Desde la historia de
los dias de batalla contra las fuerzas realistas por la primera
independencia a través de las crónicas del Gral Juan Manuel
Belgrano, las imagenes de las mujeres del Chapare en la defensa de la
tierra, el territorio y la hoja de coca y otra vez la vida de ellas
al frente; el hoy y su situación …
En 1927 mediante Ley del 8 de noviembre, el presidente Hernando Siles Reyes rinda su homenaje a Las Heroínas de la Coronilla,, instituyendo el 27 de mayo como el Día de la Madre en Bolivia.
Desde
la Historia :
A
200 años de las Heroínas de la Coronilla
Por:
Redacción DatosMayo
2012
La
historia
El relato más vibrante
de la acción desarrollada en la Colina de San Sebastián de
Cochabamba el 27 de mayo de 1812 está descrito en "Juan de la
Rosa", la proverbial obra de Nataniel Aguirre, que describe el
coraje con que un grupo de mujeres enfrenta al Ejército Realista
comandado por Goyeneche, quien marchaba triunfante con el ánimo de
aniquilar los diferentes brotes insurgentes de la Provincia de
Cochabamba, luego de infligir una serie de derrotas a las fuerzas
patrióticas del Alto Perú y del Río de la Plata, vinculadas en las
luchas independentistas.
A 200 años de este
heroico capítulo aparecen aun difusos los verdaderos alcances de la
participación femenina.
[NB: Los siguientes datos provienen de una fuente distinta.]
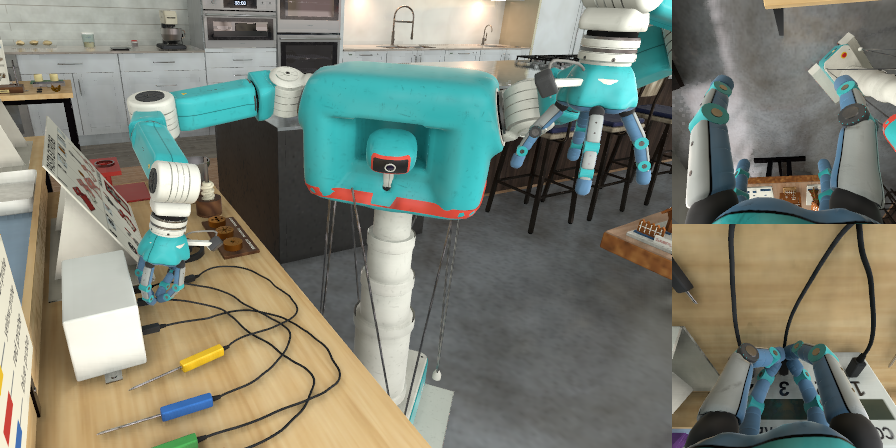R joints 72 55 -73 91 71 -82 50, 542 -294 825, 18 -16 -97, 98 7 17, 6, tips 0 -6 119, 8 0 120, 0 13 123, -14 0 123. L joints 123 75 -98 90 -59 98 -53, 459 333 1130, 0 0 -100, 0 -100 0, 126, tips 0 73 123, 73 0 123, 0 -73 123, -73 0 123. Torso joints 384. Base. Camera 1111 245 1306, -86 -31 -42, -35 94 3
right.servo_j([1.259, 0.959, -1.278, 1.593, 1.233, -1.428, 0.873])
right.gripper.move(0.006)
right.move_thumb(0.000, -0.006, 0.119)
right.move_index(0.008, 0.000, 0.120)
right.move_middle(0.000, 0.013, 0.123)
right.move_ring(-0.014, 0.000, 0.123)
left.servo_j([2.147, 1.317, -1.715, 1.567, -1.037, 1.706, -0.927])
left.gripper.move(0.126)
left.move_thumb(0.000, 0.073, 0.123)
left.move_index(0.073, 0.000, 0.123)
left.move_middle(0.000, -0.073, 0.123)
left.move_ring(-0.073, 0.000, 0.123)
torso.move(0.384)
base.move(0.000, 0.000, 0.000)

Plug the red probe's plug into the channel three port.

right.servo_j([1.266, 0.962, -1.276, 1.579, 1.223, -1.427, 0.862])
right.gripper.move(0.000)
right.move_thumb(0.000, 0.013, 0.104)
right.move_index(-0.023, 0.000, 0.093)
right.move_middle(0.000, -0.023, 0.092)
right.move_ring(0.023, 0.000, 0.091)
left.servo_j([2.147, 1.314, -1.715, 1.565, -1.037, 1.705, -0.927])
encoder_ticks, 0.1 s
Desde un ángulo, es indudable que la
valiente lucha de las mujeres cochabambinas ha propiciado la
construcción del mito histórico y símbolos que despiertan
sentimiento de identificación. Otro enfoque niega el combate de La
Coronilla y afirma que su hipotética existencia obedece a la
necesidad de subrayar la crueldad y los estragos cometidos por
Goyeneche y sus tropas, que actuaron con una violencia inaudita ese
27 de mayo de 1812. Una tercera perspectiva narra el heroico
desempeño de las tropas cochabambinas y minimiza la acción de las
mujeres.
Surge entonces la
pregunta cómo y dónde verificar este hecho histórico con
documentos demostrables e incontrastables, pues si bien la obra de
Nataniel Aguirre se basa en circunstancias históricas verificables,
lo cierto es que está relatada desde una perspectiva novelada y, por
ende, motivada y exaltada por la emoción, que parece más bien
pertenecer al mundo de los mitos históricos.
Por
ello, quizás podamos situar los vivos sentimientos que despierta la
valiente acción de las mujeres cochabambinas en la práctica militar
que estableció el
Gral. Manuel Belgrano -
integrante de la Primera Junta del Río de la Plata y luchador
independentista - con la siguiente prédica:
"Todas
las noches, a la hora de la lista, un oficial de cada cuerpo militar
preguntaba en alta voz: ¿Están presentes las mujeres de Cochabamba?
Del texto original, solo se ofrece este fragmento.